On June 11, 2019, the American Red Cross launched the Missing Types campaign to raise awareness for the unmet need for blood and encourage people to take action by rolling up a sleeve to help save lives by filling in the missing A, B and O blood types.
Between June 11 and June 30, the Red Cross and 26 iconic corporate and civic brands, as well as celebrities and influencers, will bring attention to the need for more blood donors nationwide. Only 3% of people in the U.S. give blood. Partners are engaging in a variety of ways from dropping the letters A, B and O from their logos, signage, websites and other public facing platforms to hosting critical blood drives this summer.
“Every day kids battling cancer, accident victims being raced into the ER, and new moms facing complicated childbirths need lifesaving blood transfusions,” said Cliff Numark, senior vice president, Red Cross. “However, only 3 out of 100 people give blood in the U.S. This is simply not enough. The Missing Types campaign allows us to take a non-traditional approach and inspire individuals to roll up a sleeve to ensure blood types A, B and O do not go missing from hospital shelves for patients that dearly need them.”
Results from a 2019 survey conducted on behalf of the Red Cross showed troubling disconnects between the public’s perception of blood donations and the realities of patient transfusion needs.
According to a 2019 survey conducted on behalf of the Red Cross, clothes (69%), money (63%) and food (53%) are the primary ways that the public has donated to help others in the past year.* Only three percent of people in the U.S. give blood.
A third (33%) of the public has never considered that blood may not be available when a loved one needs it.* Just last month, the Red Cross had only six units of type O blood available for every 100,000 people, but more than twice that is needed every day.

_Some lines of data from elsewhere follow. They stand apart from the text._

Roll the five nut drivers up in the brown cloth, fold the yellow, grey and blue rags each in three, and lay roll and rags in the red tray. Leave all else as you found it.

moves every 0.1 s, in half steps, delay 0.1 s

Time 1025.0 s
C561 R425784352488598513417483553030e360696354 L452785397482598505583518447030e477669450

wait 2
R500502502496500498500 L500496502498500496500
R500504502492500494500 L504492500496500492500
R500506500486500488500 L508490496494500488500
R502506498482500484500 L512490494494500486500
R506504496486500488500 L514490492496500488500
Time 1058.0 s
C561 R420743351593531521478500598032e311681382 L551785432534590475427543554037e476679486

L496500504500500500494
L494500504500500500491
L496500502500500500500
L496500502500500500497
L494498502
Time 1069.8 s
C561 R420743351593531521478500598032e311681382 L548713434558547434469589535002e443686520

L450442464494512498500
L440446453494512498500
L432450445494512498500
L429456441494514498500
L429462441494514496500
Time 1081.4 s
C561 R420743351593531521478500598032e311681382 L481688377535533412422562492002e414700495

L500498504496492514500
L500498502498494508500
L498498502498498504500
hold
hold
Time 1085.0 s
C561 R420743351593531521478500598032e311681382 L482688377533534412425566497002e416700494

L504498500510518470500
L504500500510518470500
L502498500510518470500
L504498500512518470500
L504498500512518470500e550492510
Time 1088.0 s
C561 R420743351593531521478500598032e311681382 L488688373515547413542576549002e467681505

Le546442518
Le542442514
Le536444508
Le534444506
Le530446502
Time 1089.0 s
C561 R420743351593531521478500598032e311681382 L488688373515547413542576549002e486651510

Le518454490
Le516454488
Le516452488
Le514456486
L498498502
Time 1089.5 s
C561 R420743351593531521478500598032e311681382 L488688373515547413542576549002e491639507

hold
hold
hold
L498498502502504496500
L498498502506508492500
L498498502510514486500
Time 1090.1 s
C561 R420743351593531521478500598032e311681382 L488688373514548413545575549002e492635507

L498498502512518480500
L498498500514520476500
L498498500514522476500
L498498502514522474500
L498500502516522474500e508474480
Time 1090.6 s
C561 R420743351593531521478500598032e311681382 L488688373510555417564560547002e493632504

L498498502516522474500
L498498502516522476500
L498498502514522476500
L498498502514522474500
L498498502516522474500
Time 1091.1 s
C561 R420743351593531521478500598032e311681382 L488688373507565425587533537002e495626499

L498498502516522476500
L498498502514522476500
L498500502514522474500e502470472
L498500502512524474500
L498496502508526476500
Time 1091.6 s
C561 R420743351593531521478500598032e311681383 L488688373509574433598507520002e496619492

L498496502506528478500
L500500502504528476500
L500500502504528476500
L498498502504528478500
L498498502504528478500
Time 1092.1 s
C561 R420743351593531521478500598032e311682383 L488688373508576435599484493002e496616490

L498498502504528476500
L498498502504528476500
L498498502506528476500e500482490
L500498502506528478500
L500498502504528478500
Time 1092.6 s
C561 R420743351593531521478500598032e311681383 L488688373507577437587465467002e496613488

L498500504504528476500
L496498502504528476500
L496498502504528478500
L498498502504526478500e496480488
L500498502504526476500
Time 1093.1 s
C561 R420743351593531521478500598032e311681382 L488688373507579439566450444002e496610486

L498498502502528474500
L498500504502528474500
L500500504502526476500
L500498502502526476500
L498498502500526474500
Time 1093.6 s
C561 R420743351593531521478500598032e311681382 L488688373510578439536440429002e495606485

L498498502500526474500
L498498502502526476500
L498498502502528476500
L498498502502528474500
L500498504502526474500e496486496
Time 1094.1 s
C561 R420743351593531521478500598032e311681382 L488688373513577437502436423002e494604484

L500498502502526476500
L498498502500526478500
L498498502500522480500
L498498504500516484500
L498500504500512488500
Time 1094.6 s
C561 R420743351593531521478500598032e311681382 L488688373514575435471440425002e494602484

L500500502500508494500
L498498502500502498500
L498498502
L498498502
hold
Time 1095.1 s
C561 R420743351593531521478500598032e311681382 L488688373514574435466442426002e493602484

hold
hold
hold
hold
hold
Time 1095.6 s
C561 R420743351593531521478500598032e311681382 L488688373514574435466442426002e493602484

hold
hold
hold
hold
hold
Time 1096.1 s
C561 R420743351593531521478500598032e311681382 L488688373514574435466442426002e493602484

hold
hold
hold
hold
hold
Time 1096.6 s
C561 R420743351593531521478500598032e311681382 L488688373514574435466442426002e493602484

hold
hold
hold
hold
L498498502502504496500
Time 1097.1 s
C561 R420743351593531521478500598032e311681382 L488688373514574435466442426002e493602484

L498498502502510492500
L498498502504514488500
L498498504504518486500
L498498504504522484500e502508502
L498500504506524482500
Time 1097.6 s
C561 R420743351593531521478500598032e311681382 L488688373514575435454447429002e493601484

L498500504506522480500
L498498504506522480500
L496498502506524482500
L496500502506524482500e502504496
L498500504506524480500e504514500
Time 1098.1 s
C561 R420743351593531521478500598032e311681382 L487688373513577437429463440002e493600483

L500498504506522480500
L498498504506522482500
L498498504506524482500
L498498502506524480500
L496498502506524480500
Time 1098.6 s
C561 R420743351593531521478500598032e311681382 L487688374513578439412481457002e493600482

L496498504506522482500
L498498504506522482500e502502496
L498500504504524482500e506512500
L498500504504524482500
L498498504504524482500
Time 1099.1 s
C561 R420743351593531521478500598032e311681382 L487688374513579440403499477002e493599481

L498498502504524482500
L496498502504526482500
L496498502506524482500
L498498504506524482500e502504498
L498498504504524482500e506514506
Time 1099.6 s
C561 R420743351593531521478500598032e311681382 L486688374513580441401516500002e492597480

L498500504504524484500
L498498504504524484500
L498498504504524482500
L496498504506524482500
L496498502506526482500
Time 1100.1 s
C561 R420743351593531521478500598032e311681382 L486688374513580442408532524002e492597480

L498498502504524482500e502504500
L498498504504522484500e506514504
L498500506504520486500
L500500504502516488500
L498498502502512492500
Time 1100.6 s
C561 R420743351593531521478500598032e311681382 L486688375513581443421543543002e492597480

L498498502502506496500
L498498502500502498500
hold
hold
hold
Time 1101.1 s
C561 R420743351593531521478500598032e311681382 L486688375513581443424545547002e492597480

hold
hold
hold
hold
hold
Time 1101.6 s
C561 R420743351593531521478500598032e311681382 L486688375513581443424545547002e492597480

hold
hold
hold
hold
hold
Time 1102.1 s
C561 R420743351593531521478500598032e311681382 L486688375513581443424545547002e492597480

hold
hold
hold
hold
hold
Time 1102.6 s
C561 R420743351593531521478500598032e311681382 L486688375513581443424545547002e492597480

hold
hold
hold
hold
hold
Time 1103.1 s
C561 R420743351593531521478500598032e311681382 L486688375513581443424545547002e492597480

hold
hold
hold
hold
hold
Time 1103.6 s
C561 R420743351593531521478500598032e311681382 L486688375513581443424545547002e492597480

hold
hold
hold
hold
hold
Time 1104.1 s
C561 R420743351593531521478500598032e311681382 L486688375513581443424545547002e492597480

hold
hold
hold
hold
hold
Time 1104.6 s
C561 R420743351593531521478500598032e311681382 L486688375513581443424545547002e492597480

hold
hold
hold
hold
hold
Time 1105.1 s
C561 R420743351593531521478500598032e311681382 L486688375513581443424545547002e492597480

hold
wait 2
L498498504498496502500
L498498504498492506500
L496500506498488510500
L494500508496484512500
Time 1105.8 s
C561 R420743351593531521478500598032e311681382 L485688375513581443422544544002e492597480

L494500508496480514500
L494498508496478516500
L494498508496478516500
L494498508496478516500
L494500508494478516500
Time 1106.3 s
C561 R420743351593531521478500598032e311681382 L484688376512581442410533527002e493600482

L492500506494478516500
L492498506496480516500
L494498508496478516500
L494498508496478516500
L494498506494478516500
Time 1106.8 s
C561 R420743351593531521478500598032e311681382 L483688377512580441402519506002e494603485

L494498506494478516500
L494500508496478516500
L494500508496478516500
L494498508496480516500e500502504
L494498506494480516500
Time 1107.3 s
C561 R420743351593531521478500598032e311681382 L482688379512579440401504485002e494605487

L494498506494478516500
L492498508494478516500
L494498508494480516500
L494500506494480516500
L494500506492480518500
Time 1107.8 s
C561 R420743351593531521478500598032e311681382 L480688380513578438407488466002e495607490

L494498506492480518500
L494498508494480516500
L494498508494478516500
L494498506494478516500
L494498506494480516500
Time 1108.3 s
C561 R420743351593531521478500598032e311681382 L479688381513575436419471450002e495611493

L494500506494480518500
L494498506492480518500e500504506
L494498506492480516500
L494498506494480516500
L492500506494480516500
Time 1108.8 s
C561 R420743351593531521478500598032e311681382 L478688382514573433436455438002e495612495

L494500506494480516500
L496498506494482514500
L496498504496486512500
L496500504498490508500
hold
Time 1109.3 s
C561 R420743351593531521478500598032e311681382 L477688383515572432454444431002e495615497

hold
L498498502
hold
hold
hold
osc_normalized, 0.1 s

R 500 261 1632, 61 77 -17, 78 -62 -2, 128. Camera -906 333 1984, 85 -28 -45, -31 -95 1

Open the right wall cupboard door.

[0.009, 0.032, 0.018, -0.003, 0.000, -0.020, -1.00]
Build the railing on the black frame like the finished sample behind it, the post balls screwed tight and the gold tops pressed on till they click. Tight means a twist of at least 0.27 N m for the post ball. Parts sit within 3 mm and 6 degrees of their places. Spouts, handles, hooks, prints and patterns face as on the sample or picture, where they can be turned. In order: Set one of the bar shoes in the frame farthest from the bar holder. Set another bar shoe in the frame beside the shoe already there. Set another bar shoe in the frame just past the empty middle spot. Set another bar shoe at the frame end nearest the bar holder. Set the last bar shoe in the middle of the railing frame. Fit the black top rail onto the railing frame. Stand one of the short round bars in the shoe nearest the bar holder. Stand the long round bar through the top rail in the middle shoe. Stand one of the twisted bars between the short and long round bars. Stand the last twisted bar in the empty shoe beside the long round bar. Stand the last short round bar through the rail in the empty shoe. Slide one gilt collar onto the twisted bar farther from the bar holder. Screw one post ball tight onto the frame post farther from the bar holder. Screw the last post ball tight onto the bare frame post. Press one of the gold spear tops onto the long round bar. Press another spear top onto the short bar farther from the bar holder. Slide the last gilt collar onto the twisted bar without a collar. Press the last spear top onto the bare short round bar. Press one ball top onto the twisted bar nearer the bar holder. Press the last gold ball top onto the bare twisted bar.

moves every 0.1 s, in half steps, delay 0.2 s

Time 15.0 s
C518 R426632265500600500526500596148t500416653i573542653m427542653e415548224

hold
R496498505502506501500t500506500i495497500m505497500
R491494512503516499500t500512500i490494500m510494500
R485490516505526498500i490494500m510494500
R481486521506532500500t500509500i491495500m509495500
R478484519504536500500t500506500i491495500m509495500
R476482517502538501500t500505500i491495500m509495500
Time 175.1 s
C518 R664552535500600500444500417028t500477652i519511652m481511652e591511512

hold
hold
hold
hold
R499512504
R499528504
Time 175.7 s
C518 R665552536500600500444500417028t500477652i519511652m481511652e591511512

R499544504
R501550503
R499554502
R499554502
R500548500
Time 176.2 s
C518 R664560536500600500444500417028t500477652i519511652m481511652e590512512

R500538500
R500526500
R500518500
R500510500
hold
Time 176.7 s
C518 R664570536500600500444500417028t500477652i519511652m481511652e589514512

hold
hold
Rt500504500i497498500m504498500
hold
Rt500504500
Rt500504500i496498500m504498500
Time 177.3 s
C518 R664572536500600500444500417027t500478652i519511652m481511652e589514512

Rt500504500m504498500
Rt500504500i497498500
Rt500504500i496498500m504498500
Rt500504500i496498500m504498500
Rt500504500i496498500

Blood transfusion is one of the most common hospital procedures in the U.S. Yet,“Never really thought about it” was cited in a just released 2019 Red Cross survey as the primary reason, (26%) that people do not give blood among those who haven’t given recently.*
Troy Stemen received his first blood transfusion only hours after learning he had acute lymphoblastic leukemia at the age of 16. In the course of a day, his whole world was turned upside down when he learned his persistent aches and random bruises were caused by cancer.
Throughout his cancer treatments Troy relied heavily on blood and platelet transfusions to stay healthy enough to endure the rigorous treatments his doctors scheduled. There were several times when blood and platelets were not available, and he waited hours in fear to feel better.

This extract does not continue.